Table I. Performance of 9 different methods in 3D indoor positioning.

Through the comparison of these data-driven modeling methods, several interesting observations can be made. The combination of RT and other methods, such as RT + PR, RT + ANN, RT + KI, and RT + KR, makes a negligible contribution to mean accuracy improvement when compared to the single PR, ANN, KI, and KR. The difference in the mean accuracy among these nine methods is minor for the red camera but is noticeable for white and black cameras. PR and RT + PR are clearly top performers and achieve a mean accuracy of around 1.5 cm for all cameras and greatly outperform the other methods. And the lower bound, upper bound, and standard deviation for PR and RT + PR are the same. Compared to existing research works using the ArUco marker, the present system achieves a value of around 1.5 cm, a significant improvement in 3D indoor positioning accuracy.

All these nine modeling methods in Table I perform well in positioning when the number of training data is 40 for each camera. However, the manual measurement and data collection are tedious and time-consuming and should be minimized subject to the positioning accuracy requirement. Therefore, the tradeoff between positioning accuracy and the training data size is also studied. As shown in Fig. 10, an analysis is conducted to investigate the influence of the number of training data points (10, 20, 30, and 40) on positioning accuracy. Figure 10(a), (b), and (c) show the mean accuracy for the red, white, and black cameras, respectively. Again, the training data points are selected randomly from the data pool in Fig. 9, and the locations of testing points remain the same. It is interesting to observe that the mean accuracy of these methods, in general, improves as more training data points are incorporated. All of them yield a mean accuracy of less than 10 cm when the number of training data points is 20 or more.

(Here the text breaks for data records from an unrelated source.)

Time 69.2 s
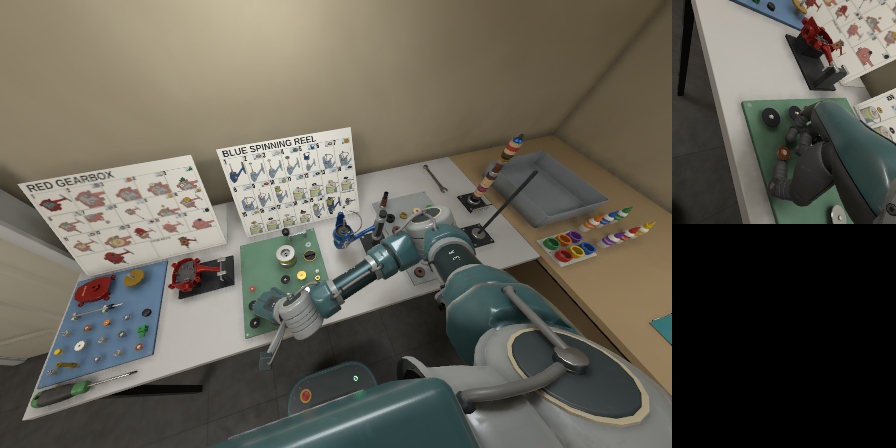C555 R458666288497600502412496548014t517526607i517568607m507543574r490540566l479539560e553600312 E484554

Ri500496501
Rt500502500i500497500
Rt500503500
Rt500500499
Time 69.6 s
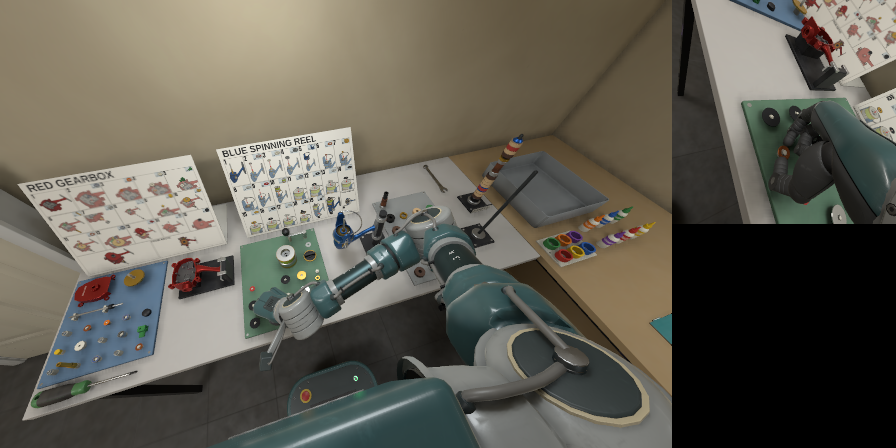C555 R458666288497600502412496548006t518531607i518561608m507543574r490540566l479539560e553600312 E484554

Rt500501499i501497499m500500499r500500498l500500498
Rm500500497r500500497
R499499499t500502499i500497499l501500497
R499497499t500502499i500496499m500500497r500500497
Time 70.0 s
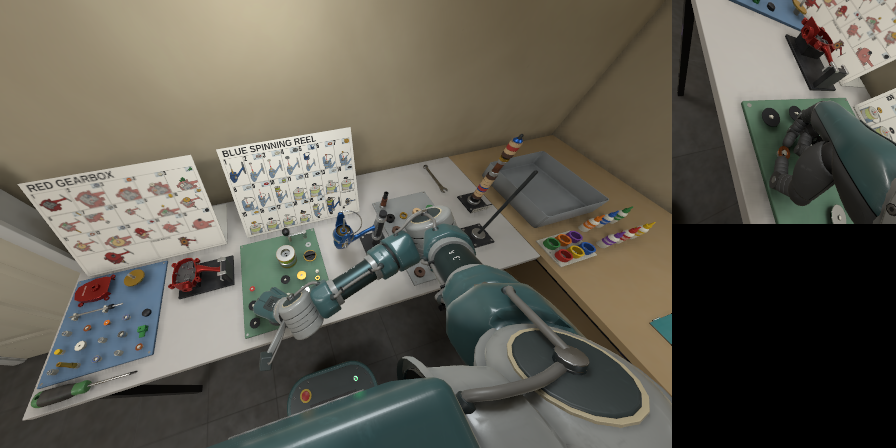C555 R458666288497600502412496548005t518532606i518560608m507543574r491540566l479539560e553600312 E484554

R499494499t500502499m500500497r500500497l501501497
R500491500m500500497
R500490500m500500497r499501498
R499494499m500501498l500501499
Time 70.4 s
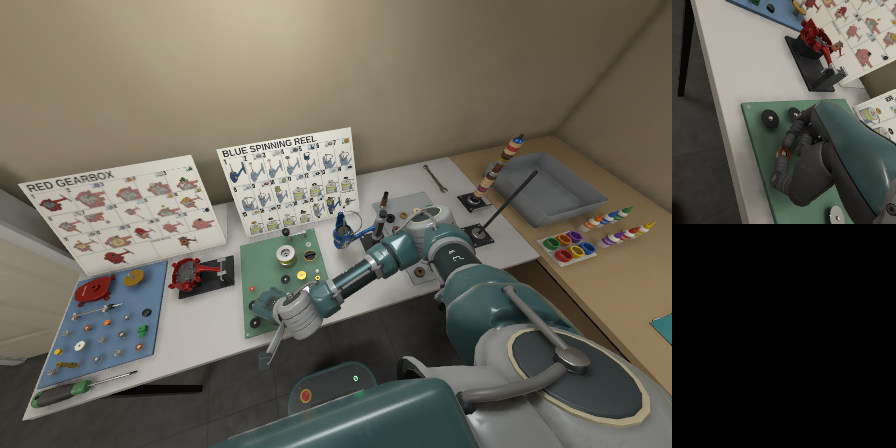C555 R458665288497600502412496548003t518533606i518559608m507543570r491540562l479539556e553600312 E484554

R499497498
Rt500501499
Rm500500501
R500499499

In addition, even with the same method, the accuracy of different cameras can be different because the locations of selected training and testing data and the camera installation all affect model performance. The mean accuracy of ANN, RT + ANN, KR, and RT + KR deteriorates appreciably when training data are limited, while that of RT, PR, RT + PR, KI, and RT + KI maintain relatively constant with different amounts of training data. Especially, RT performs very consistently and even exceeds PR when only 10 data points are used, and its mean accuracy for all three cameras mostly keeps below 5 cm, which may be ascribed to physics/kinetics contained in its mathematical form in Eq. (6) that alleviates the demand for data. Our observation implies that when training data is scarce, and it is difficult to collect more, RT and KI may be more appropriate for modeling the mapping relationship F .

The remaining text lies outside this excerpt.